SUMENEP, nusainsider.com — Pemerintah Kabupaten Sumenep melalui Dinas Pendidikan (Disdik) resmi mewajibkan Bahasa Madura sebagai muatan lokal di seluruh satuan pendidikan.
Kebijakan tersebut ditegaskan dalam Peraturan Bupati (Perbup) Nomor 55 Tahun 2025 yang menjadi landasan hukum pelestarian bahasa daerah melalui jalur pendidikan formal.
Regulasi ini menjadi pijakan baru bagi Disdik Sumenep dalam memperkuat eksistensi Bahasa Madura di tengah arus globalisasi dan dominasi bahasa asing. Pemerintah daerah ingin memastikan bahasa daerah tetap hidup dan berkembang, khususnya di lingkungan sekolah.
Kepala Disdik Sumenep, Mohammad Iksan, menegaskan bahwa kebijakan tersebut bukan sekadar langkah administratif. Menurutnya, kewajiban muatan lokal Bahasa Madura merupakan bentuk komitmen nyata pemerintah dalam menjaga identitas dan warisan budaya daerah.
“Semua itu kami lakukan dalam rangka untuk melestarikan bahasa Madura,” kata Iksan saat mengikuti Rapat Koordinasi Antarinstansi Revitalisasi Bahasa Daerah 2026 yang digelar secara daring, Kamis (19/2/2026).
Rapat tersebut diselenggarakan oleh Balai Bahasa Jawa Timur dan diikuti berbagai pemangku kepentingan dari kabupaten/kota se-Jawa Timur. Dalam forum itu, Iksan memaparkan sejumlah langkah revitalisasi Bahasa Madura yang telah dijalankan sejak 2023.
Menurutnya, Disdik Sumenep telah melibatkan maestro serta guru master Bahasa Madura dalam program pelatihan berjenjang.
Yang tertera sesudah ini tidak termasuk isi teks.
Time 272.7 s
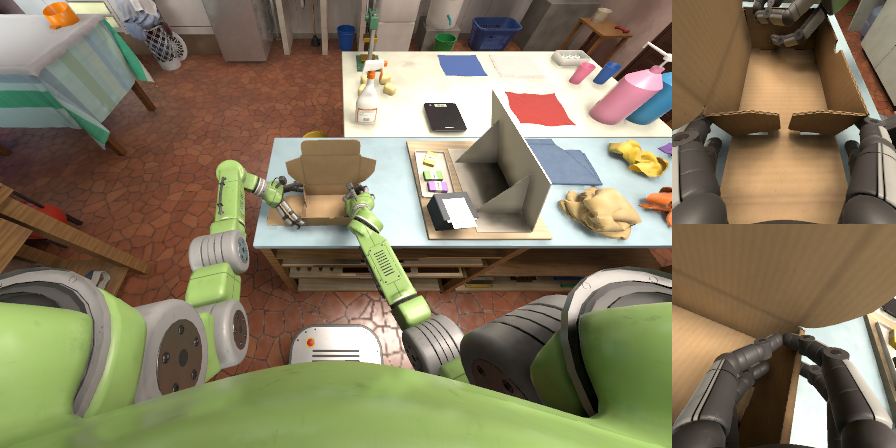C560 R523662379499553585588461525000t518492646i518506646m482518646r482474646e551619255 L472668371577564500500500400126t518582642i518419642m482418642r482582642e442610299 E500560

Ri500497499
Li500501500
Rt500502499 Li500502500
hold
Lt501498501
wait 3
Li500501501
Para guru tersebut mendapatkan penguatan kompetensi, baik dari sisi metodologi pengajaran maupun penguasaan kaidah bahasa.
Setelah mengikuti pelatihan, para guru master melakukan pengimbasan ke sekolah-sekolah melalui kegiatan bimbingan teknis (bimtek).
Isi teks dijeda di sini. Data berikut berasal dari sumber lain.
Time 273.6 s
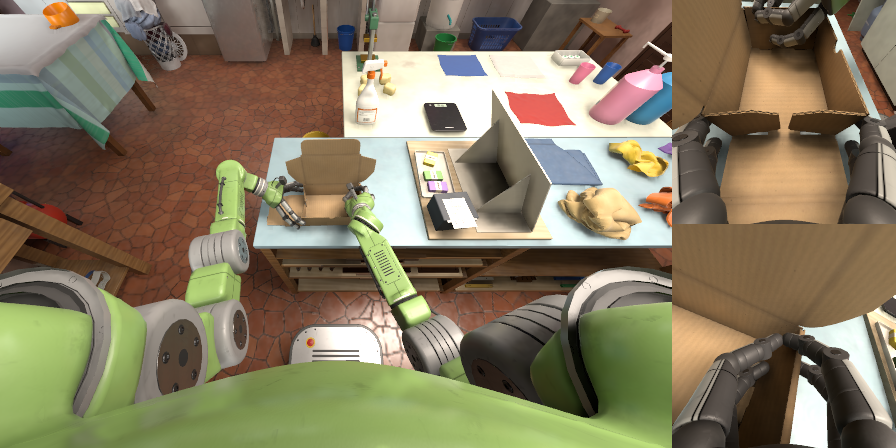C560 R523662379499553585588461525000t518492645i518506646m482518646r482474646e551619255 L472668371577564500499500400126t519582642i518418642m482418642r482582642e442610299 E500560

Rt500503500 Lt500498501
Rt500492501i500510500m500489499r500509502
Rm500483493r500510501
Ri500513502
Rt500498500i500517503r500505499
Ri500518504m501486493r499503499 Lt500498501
Skema ini dinilai efektif untuk memperluas jangkauan pembinaan dan memastikan kualitas pengajaran Bahasa Madura merata di seluruh wilayah Sumenep.
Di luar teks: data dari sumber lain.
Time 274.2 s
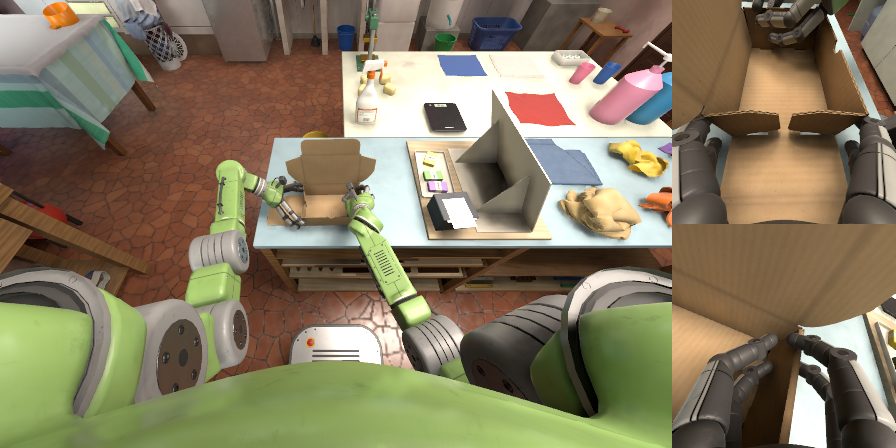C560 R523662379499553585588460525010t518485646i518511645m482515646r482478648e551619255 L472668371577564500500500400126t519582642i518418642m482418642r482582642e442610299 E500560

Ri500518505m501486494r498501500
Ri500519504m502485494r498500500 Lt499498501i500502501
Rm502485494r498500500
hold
Selain pelatihan, Disdik Sumenep juga menggagas program “Selasa Bersama Berbahasa Madura”.
Program ini membiasakan penggunaan Bahasa Madura setiap hari Selasa di lingkungan sekolah maupun internal dinas. Melalui pembiasaan tersebut, siswa dan tenaga pendidik didorong untuk aktif menggunakan Bahasa Madura dalam komunikasi sehari-hari.
Upaya lain yang ditempuh adalah penyelenggaraan Festival Tunas Bahasa Ibu (FTBI) tingkat kabupaten.
Ajang ini menjadi wadah bagi siswa untuk menunjukkan kemampuan berbahasa Madura melalui berbagai cabang lomba, seperti pidato, menulis cerita, hingga membaca puisi.
Pemenang di setiap cabang lomba kemudian mewakili Sumenep pada FTBI tingkat provinsi. Hasilnya cukup membanggakan. Pada FTBI Jawa Timur 2025, delegasi Sumenep berhasil meraih juara umum.
Capaian tersebut, menurut Iksan, menjadi indikator meningkatnya kompetensi siswa dalam berbahasa Madura, baik secara lisan maupun tulisan. Prestasi itu juga memperlihatkan bahwa program revitalisasi yang dijalankan mulai membuahkan hasil konkret.
Tak hanya itu, Disdik Sumenep juga mendorong penerbitan buku-buku berbahasa Madura untuk menunjang ketersediaan bahan ajar dan bacaan siswa. Ketersediaan literasi dinilai menjadi kunci agar pembelajaran Bahasa Madura tidak hanya berlangsung di ruang kelas, tetapi juga berkembang dalam budaya membaca.
“Sehingga bahasa Madura bisa dilestarikan dan dikembangkan secara lisan dan tulisan,” ujarnya.
Melalui Perbup Nomor 55 Tahun 2025, Pemkab Sumenep menegaskan bahwa pelestarian Bahasa Madura tidak berhenti pada seremoni atau kegiatan seremonial semata. Bahasa daerah kini resmi masuk kurikulum wajib dengan dukungan kebijakan yang terstruktur, mulai dari pelatihan guru, lomba berjenjang, hingga penguatan literasi.
Langkah ini diharapkan mampu menanamkan kebanggaan berbahasa Madura sejak dini kepada generasi muda, sekaligus memastikan bahasa daerah tetap menjadi bagian penting dari identitas masyarakat Sumenep di masa mendatang.